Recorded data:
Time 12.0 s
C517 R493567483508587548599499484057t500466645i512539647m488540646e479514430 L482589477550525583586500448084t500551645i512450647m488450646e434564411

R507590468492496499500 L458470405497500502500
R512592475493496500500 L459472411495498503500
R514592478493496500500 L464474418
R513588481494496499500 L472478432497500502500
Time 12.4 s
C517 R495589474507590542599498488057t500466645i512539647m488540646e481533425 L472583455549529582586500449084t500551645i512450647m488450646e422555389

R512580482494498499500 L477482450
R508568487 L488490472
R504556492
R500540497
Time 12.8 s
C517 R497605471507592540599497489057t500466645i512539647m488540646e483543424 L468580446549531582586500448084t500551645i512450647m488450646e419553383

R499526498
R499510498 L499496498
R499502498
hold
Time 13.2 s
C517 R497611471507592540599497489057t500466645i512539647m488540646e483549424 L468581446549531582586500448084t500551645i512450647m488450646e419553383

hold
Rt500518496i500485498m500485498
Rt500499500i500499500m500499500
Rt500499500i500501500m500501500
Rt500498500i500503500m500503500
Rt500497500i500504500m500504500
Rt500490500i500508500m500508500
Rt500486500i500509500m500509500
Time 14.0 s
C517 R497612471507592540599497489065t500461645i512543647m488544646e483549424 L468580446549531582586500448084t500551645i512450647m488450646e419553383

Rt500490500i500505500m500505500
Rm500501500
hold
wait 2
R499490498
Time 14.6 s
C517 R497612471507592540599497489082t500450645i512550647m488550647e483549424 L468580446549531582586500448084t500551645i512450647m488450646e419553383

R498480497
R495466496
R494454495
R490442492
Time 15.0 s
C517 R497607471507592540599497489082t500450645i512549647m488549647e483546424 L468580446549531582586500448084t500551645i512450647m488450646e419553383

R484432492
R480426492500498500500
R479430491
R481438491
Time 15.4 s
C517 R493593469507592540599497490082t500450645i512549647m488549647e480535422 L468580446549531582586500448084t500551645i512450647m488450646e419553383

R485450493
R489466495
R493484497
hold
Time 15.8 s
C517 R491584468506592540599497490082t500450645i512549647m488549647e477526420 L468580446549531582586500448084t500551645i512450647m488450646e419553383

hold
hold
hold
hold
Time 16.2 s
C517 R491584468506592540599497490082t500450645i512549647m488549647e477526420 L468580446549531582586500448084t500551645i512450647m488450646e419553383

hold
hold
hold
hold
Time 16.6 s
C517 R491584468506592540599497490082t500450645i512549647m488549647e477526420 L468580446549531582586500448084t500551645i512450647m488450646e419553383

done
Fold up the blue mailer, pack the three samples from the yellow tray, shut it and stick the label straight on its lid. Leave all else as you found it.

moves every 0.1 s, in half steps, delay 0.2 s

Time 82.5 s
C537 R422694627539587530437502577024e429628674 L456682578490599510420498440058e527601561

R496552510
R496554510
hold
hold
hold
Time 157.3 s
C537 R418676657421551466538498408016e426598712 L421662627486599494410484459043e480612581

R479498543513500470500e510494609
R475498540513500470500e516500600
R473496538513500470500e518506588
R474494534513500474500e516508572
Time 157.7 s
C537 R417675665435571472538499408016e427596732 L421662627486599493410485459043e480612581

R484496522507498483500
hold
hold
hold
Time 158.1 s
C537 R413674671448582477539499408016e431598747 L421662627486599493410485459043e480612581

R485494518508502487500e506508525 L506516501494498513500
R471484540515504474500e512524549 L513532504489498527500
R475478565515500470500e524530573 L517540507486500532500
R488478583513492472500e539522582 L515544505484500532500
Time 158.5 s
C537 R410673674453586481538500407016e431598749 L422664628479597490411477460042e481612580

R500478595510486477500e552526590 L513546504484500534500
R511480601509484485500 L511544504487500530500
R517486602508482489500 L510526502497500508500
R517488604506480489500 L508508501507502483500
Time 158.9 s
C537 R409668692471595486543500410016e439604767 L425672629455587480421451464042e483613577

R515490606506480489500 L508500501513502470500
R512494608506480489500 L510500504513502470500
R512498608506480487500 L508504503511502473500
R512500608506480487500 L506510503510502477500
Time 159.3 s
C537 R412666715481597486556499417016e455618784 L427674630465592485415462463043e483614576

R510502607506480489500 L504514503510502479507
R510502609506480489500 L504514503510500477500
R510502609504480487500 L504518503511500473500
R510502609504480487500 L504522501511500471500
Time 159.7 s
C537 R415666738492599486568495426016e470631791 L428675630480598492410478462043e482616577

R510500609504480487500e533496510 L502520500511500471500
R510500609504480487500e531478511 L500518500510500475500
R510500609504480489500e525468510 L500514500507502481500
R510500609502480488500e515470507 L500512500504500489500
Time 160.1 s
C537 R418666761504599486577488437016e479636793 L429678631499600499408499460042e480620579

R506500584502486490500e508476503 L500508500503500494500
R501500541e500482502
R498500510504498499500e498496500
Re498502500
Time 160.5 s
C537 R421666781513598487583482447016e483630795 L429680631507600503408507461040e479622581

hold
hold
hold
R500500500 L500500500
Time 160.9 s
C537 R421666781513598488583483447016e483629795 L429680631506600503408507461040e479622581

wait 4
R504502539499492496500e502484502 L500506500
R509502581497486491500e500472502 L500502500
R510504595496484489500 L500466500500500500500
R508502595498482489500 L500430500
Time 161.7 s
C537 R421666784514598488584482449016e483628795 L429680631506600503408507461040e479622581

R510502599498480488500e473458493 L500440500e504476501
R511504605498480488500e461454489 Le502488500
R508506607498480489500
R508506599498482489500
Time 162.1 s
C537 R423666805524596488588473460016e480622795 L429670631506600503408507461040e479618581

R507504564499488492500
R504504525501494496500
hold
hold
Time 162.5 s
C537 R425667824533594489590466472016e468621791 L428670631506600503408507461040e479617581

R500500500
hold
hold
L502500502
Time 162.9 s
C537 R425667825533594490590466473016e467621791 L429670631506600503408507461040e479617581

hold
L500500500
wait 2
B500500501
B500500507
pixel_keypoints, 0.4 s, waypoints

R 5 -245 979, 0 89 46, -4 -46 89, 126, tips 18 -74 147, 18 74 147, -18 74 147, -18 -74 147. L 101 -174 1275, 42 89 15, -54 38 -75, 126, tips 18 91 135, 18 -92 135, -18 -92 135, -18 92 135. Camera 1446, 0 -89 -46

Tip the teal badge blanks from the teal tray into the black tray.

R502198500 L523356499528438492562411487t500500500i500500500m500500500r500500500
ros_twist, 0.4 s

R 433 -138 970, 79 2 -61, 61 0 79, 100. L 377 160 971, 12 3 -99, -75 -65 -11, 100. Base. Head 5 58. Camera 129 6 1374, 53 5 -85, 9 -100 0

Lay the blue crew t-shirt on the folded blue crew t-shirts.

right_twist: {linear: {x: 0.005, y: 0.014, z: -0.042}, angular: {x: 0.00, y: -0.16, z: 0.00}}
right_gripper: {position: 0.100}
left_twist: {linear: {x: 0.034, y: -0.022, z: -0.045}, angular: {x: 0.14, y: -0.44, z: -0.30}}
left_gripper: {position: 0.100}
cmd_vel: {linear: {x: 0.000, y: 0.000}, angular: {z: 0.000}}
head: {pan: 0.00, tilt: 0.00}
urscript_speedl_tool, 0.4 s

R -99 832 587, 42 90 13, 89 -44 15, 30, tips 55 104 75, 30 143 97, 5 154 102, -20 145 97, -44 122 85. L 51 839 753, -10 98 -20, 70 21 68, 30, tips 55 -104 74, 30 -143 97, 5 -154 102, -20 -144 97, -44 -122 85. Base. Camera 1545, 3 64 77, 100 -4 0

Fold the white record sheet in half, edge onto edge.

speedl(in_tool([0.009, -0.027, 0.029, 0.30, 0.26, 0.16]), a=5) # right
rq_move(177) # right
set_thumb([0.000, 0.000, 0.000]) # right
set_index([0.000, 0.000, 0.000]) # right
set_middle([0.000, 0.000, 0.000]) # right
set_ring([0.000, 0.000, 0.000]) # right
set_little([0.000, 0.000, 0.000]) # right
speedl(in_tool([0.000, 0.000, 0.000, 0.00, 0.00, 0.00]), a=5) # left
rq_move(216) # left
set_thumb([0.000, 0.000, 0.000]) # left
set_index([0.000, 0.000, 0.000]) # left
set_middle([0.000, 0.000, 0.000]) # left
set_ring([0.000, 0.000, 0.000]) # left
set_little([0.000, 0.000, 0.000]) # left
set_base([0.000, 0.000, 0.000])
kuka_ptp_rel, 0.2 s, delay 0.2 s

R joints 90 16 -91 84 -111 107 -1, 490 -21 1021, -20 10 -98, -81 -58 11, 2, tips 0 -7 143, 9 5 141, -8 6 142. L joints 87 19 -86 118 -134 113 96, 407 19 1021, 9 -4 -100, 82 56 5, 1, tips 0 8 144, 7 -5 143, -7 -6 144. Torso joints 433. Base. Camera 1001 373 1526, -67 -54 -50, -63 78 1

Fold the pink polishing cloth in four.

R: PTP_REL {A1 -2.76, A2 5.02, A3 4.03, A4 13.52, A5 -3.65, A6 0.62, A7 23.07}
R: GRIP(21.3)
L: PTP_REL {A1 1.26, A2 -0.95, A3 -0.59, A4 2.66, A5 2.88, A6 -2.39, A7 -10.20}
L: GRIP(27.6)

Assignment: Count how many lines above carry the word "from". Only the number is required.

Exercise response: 2